All across the continental U.S. there are various points that collectively determine gravity measurements. This data makes up what's known as the vertical datum, the current system of zero elevation surfaces on topographic maps. The National Oceanic and Atmospheric Association's (NOAA) National Geodetic Survey (NGS) launched the Gravity for the Redefinition of the American Vertical Datum (GRAV-D) project in 2007 to reevaluate the outdated vertical datum. GRAV-D is driven by the fundamental connection between Earth's gravity field and what we consider to be the definition of height. The gravity field is the unseen force field that exists in the space around every mass on Earth. The project will model and monitor Earth's gravimetric geoid, a surface of the gravity field that is relative to the global mean sea level. The geoid serves as a zero reference surface for all heights across the nation. A key goal of the project is to create and maintain an accurate geoid to serve as the basis for the new vertical datum.
The Beechcraft Super King Air 200 (N43U) is used to collect the high-resolution "snapshots" of gravity. Image courtesy FlightAware.
Gathering Data
The GRAV-D project successfully collects and uses airborne gravity observations to model the geoid. The organization of the various flight plans is an integral part to completing this project on time and within budget. Our team is managing a contractor aircraft that is conducting the measurements using NGS equipment, including a turnkey airborne gravity system gravimeter and global navigation satellite system technology that provides continuous 3-D position, velocity, and altitude determination.
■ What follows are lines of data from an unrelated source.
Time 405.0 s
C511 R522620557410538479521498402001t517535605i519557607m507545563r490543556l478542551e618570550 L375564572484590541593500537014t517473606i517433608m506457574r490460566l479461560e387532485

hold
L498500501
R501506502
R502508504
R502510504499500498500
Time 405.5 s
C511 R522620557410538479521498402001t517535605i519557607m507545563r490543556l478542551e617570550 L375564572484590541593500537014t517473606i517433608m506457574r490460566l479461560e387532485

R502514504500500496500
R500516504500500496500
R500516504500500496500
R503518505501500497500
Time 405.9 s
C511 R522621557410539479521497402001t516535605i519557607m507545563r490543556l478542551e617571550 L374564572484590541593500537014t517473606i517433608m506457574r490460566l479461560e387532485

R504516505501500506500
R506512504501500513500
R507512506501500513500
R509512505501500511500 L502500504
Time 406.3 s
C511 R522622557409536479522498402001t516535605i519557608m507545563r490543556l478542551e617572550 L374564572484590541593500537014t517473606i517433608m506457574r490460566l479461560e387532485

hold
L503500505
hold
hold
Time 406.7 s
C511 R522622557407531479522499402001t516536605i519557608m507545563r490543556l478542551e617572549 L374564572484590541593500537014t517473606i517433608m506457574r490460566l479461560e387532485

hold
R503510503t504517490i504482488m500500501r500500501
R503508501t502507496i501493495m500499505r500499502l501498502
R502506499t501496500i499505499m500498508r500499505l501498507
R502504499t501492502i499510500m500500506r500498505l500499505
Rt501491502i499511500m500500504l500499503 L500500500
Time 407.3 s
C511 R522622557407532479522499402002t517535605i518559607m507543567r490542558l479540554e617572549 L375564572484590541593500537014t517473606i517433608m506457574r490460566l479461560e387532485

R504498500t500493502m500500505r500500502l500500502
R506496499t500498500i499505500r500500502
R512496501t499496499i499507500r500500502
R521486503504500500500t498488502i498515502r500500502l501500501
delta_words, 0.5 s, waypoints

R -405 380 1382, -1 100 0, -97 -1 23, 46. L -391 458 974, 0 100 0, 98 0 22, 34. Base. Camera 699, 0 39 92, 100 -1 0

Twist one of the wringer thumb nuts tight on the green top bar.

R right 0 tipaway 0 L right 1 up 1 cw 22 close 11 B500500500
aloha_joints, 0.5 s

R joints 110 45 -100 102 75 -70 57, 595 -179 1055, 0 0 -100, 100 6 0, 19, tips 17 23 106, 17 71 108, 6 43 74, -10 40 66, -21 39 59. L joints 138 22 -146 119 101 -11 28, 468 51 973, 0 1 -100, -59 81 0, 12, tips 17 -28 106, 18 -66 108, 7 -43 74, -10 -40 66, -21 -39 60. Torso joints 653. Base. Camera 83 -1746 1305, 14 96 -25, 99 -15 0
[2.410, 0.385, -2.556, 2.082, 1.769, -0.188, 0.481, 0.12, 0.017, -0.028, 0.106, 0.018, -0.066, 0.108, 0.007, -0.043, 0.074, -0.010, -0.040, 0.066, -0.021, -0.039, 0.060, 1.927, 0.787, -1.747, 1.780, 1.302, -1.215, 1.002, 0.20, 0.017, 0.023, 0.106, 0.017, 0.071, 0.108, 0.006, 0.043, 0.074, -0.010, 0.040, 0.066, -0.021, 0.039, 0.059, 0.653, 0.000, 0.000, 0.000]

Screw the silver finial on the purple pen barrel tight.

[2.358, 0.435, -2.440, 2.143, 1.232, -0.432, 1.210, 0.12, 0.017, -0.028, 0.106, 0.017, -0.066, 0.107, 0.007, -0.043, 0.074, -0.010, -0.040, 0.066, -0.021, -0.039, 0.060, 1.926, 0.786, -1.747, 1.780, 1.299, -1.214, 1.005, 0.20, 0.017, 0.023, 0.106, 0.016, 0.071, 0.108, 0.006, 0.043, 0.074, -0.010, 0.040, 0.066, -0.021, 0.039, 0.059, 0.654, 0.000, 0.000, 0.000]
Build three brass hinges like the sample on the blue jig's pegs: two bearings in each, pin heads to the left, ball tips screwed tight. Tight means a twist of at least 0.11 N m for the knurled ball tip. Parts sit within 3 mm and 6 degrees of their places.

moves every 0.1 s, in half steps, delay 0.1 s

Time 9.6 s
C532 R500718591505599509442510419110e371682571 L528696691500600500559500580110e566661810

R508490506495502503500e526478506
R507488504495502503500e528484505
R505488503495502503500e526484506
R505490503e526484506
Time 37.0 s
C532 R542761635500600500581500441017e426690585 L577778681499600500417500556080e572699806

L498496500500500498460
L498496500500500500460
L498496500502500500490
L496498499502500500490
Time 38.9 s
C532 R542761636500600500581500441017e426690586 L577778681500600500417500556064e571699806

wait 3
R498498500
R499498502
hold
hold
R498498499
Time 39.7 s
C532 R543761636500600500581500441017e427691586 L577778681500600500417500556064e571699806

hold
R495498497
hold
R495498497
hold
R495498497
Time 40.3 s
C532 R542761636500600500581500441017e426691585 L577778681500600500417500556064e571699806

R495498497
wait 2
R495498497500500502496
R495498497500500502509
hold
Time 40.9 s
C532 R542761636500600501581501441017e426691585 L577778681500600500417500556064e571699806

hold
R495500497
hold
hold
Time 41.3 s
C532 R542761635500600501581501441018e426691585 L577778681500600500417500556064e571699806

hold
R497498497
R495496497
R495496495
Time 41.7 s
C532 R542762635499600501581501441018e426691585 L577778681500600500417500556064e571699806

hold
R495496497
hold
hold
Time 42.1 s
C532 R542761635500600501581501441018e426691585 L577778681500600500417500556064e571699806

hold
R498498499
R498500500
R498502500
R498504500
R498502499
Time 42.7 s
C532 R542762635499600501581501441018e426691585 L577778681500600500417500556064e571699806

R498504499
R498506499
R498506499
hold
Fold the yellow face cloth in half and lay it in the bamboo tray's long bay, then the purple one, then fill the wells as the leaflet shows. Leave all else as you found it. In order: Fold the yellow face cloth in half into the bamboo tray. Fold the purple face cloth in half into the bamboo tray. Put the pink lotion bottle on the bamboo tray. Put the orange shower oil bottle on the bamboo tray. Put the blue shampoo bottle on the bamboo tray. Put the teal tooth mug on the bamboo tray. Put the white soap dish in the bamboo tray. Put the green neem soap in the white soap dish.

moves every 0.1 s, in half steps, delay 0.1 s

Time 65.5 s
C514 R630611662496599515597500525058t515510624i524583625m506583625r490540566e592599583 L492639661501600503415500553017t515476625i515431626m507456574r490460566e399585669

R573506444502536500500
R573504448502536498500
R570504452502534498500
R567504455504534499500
In order to determine the vertical datum, there are two data collection methods, a high-resolution "snapshot" of gravity that is mainly an airborne mission and a low resolution "movie" of gravity changes, which will likely be a terrestrial mission, that focuses on monitoring geographic-dependent changes to gravity over time. Our team has effectively managed airborne efforts since 2014, and to date we have supported the completion of gravity measurements for Tucson, Arizona; Northern Mexico; Alaska; Palm Springs and the coast of California; and Lubbock, Texas for a total of 979 flight hours.
The recent flight paths over Alaska show the precision needed for accurate measurements. Image courtesy FlightAware.
An Accurate Vertical Datum
The benefit of updating the accuracy of the vertical datum is significantly improved height measurements, which affect many applications such as floodplain mapping, coastal resilience efforts, emergency management, precision agriculture, and could help us understand localized sea level changes.
With an updated vertical datum, the information will allow better mitigation of threats to low-lying communities and coastal ecosystems from inundation by storms, flooding, tsunamis, and sea level rise. It will also support the surveying community by providing more accurate heights from advanced technology. A socio-economic study conducted on behalf of NOAA estimates the GRAV-D project will save the nation $4.8 billion over 15 years once the project is completed, with $2.2 billion in avoidance costs from improved floodplain management alone. We are proud that our contribution to redefining the vertical datum will help improve the resilience of communities across the U.S.